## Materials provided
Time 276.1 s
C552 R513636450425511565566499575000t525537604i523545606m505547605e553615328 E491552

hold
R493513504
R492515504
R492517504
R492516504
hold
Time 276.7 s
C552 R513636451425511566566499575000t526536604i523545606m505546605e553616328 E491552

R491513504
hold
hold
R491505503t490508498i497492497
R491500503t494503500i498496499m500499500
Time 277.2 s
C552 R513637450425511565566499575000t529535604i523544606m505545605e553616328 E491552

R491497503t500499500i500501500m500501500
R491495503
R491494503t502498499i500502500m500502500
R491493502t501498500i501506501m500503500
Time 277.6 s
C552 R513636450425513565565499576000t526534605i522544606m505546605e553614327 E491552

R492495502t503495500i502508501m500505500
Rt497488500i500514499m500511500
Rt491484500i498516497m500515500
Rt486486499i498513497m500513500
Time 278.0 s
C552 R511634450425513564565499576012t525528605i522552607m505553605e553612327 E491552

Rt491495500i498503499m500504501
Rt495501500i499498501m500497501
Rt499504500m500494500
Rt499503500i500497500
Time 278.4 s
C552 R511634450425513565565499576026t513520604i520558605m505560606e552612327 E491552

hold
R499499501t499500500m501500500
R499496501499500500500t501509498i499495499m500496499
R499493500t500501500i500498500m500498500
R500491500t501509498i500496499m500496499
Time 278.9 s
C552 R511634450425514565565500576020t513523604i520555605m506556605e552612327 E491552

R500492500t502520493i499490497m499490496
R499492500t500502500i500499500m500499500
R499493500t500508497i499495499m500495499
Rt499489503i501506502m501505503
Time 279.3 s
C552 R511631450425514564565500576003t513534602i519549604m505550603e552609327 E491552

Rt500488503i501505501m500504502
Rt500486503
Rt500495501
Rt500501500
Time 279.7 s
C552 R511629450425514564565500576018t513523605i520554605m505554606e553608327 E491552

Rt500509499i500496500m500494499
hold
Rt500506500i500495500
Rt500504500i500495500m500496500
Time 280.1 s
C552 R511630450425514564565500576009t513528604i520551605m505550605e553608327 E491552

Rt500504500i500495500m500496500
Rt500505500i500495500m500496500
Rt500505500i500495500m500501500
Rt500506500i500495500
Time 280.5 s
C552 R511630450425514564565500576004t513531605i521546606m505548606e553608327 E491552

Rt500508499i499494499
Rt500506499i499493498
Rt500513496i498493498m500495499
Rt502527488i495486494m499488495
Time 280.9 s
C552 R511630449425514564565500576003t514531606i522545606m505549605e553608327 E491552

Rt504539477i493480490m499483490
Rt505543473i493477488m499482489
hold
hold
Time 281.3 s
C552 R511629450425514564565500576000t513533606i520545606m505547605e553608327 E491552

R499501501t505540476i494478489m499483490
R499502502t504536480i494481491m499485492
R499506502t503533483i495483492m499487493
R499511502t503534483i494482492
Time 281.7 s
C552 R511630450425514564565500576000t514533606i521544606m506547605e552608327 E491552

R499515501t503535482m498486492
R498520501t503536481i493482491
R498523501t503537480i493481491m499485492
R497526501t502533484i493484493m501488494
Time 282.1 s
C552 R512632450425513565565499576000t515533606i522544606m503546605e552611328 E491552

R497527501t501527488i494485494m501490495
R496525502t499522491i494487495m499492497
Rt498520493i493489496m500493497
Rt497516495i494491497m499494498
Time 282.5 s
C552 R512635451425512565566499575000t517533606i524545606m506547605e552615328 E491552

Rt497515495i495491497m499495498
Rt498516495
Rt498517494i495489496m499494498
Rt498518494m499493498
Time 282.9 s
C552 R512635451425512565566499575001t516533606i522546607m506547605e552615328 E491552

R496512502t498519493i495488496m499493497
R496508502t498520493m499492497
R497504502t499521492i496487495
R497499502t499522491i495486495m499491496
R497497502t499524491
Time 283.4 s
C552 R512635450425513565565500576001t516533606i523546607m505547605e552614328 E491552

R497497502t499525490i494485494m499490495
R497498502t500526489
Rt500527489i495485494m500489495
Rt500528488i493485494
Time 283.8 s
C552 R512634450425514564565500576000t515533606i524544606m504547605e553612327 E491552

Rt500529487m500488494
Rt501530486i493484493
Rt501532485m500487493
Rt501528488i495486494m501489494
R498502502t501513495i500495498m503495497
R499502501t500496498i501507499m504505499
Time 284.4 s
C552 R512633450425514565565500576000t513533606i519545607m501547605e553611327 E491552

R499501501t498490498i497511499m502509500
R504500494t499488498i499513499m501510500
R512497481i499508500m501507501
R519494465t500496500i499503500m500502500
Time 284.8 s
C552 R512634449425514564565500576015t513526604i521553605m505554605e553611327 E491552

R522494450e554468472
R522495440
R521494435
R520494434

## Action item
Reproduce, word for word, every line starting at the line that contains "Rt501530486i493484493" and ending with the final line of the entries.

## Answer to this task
Rt501530486i493484493
Rt501532485m500487493
Rt501528488i495486494m501489494
R498502502t501513495i500495498m503495497
R499502501t500496498i501507499m504505499
Time 284.4 s
C552 R512633450425514565565500576000t513533606i519545607m501547605e553611327 E491552

R499501501t498490498i497511499m502509500
R504500494t499488498i499513499m501510500
R512497481i499508500m501507501
R519494465t500496500i499503500m500502500
Time 284.8 s
C552 R512634449425514564565500576015t513526604i521553605m505554605e553611327 E491552

R522494450e554468472
R522495440
R521494435
R520494434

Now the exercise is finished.